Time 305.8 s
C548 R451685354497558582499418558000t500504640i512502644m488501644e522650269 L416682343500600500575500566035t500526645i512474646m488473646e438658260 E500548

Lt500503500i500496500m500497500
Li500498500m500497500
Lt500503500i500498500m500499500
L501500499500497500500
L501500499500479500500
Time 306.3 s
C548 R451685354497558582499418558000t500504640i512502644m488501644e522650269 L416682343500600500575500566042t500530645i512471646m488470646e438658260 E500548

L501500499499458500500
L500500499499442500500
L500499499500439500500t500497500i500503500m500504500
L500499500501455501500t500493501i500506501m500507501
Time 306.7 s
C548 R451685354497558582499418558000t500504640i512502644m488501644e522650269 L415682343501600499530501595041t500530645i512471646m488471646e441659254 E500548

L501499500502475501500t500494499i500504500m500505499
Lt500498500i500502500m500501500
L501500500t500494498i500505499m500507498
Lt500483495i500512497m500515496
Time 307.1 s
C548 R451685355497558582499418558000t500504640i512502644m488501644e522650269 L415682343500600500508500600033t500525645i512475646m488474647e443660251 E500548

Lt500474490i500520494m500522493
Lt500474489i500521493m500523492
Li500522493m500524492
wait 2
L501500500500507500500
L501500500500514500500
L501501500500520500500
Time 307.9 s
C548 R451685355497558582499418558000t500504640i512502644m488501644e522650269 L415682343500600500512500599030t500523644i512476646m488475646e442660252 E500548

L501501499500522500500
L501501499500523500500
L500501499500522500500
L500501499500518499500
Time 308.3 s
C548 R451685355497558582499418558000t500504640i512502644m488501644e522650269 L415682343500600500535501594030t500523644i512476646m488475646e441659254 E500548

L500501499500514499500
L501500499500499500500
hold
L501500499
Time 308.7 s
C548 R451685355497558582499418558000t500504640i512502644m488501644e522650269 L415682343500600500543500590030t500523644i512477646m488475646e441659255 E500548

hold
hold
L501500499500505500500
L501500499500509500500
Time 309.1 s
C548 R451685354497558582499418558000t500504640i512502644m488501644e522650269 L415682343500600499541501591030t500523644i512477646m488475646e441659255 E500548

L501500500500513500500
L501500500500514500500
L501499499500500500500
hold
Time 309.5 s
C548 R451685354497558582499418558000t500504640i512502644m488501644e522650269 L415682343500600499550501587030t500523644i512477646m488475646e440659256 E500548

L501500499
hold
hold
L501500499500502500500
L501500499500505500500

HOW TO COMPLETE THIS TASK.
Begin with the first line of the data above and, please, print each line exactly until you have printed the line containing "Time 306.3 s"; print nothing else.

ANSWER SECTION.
Time 305.8 s
C548 R451685354497558582499418558000t500504640i512502644m488501644e522650269 L416682343500600500575500566035t500526645i512474646m488473646e438658260 E500548

Lt500503500i500496500m500497500
Li500498500m500497500
Lt500503500i500498500m500499500
L501500499500497500500
L501500499500479500500
Time 306.3 s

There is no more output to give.